Second, the acting of five people in not-quite-random order : Bonnie Panych as Calliope channels Nicola Cavendish, a comic scheming wench of eye-watering laughability throughout. Gaelen Beatty as Sonny Malone, in his debut role with ACT : as thick as  bartender Woody Boyd from Cheers but who roller skates to beat the band and sings with gusto. Vincent Tong in all his guises, but particularly his turn as “Young Danny” Maguire when he puts on a tour de force show of dance that he and Stevens designed.  Cailin Stadnyk as Euterpe, who was exceptionally engaged and electric in her execution of support roles. J. Cameron Barnett as Terpsicore-in-drag throughout – the most wink-wink actor on the stage. As the centaur his equus pawing of turf was splendid. 

Third, tie between the great roller derby set by Kevin McAllister, also Andrew Tugwell's sound design, in which the band did not drown out the singers or vice-versa. Kudos to designers, producers, performers all. 

Oh, and a fourth. The costumes by Rebekka Sorensen were terrific, except for the decidedly not-1980 high school jock jackets in the final scene. Those are from the 50's-60's Happy Days epoch, not the ON-J and ELO 1980's.

Not-quite-so-much factors :

Acting. As Clio/Kira, Marlie Collins makes her Vancouver theatre debut, and she is mostly a delight. Good strong singing if a bit “pitchy” on the higher notes. Charming and sexy with Sonny at all times. Her roller skating, however, reminded me of me on either skis or ice skates : awkward and iffy, which was a bit distracting. I was tense expecting “Call the medics!” at any moment, but clearly I empathize.

Lighting. Scriptman Beane had a whole scene in Act I involving Maguire (Simon Webb – solid throughout) and Malone admiring the Xanadu sign over the new disco ballroom and how folks would see it from blocks away. Alas, the sign remained unlit and dead to the eye. A real Hmnn?! moment.  Also during the disco scene to wrap the show : the couple-dozen disco balls descended and exploded in sparkles far too late for much impact at all. The stars should have fallen on Alabama first, not last. Pity.

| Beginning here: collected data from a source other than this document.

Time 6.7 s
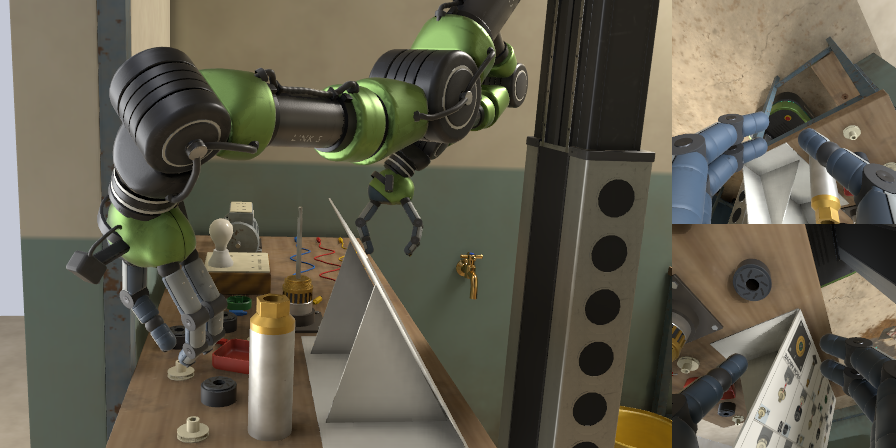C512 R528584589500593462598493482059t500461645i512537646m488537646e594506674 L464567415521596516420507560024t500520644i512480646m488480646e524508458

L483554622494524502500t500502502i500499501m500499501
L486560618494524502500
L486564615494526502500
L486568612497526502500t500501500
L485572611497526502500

Choreography. Final scene needed all the actors all sporting roller skates immediately on the stage as Kira explodes leading the delirious “Xanadu” final number. Too little, too late, too bad.

Parting shot : Two from one family went. A 19-year-old just returned from a NYC theatre course with Langara College who had seen some 8-9 plays and opined : “As good as anything I saw there !” And her dad some five decades older who attended this show with a bit of healthy skepticism around the "how" and "why" of this goofy plotline as stage play. But who left quite agreeing with Christopher Isherwood of the New York Times – this is a show both “indefensible and irresistible”.